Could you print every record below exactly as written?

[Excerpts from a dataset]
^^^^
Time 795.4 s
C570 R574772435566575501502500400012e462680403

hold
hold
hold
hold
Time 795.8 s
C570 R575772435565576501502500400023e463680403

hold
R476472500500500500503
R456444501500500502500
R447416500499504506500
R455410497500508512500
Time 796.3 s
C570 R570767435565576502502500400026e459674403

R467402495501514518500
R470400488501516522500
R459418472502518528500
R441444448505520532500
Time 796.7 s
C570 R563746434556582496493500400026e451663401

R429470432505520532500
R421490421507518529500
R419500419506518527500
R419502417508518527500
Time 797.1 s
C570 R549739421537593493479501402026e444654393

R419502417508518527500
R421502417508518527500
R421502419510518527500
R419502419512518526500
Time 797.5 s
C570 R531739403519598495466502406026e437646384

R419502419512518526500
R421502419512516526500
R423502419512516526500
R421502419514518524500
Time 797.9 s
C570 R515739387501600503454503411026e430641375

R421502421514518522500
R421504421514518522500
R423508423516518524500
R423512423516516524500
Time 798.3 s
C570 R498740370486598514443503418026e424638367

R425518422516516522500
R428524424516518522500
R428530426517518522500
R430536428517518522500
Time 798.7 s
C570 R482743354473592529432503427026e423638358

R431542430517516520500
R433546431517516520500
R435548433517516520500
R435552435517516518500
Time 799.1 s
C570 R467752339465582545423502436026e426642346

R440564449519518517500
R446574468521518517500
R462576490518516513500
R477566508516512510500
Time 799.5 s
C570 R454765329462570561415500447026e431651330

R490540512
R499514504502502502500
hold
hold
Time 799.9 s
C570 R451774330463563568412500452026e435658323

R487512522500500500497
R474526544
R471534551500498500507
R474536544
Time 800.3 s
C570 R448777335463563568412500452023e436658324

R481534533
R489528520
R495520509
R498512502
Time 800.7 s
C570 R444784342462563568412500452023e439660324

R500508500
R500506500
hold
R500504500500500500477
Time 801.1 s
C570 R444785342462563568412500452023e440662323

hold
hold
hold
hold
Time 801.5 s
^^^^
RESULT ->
Time 795.4 s
C570 R574772435566575501502500400012e462680403

hold
hold
hold
hold
Time 795.8 s
C570 R575772435565576501502500400023e463680403

hold
R476472500500500500503
R456444501500500502500
R447416500499504506500
R455410497500508512500
Time 796.3 s
C570 R570767435565576502502500400026e459674403

R467402495501514518500
R470400488501516522500
R459418472502518528500
R441444448505520532500
Time 796.7 s
C570 R563746434556582496493500400026e451663401

R429470432505520532500
R421490421507518529500
R419500419506518527500
R419502417508518527500
Time 797.1 s
C570 R549739421537593493479501402026e444654393

R419502417508518527500
R421502417508518527500
R421502419510518527500
R419502419512518526500
Time 797.5 s
C570 R531739403519598495466502406026e437646384

R419502419512518526500
R421502419512516526500
R423502419512516526500
R421502419514518524500
Time 797.9 s
C570 R515739387501600503454503411026e430641375

R421502421514518522500
R421504421514518522500
R423508423516518524500
R423512423516516524500
Time 798.3 s
C570 R498740370486598514443503418026e424638367

R425518422516516522500
R428524424516518522500
R428530426517518522500
R430536428517518522500
Time 798.7 s
C570 R482743354473592529432503427026e423638358

R431542430517516520500
R433546431517516520500
R435548433517516520500
R435552435517516518500
Time 799.1 s
C570 R467752339465582545423502436026e426642346

R440564449519518517500
R446574468521518517500
R462576490518516513500
R477566508516512510500
Time 799.5 s
C570 R454765329462570561415500447026e431651330

R490540512
R499514504502502502500
hold
hold
Time 799.9 s
C570 R451774330463563568412500452026e435658323

R487512522500500500497
R474526544
R471534551500498500507
R474536544
Time 800.3 s
C570 R448777335463563568412500452023e436658324

R481534533
R489528520
R495520509
R498512502
Time 800.7 s
C570 R444784342462563568412500452023e439660324

R500508500
R500506500
hold
R500504500500500500477
Time 801.1 s
C570 R444785342462563568412500452023e440662323

hold
hold
hold
hold
Time 801.5 s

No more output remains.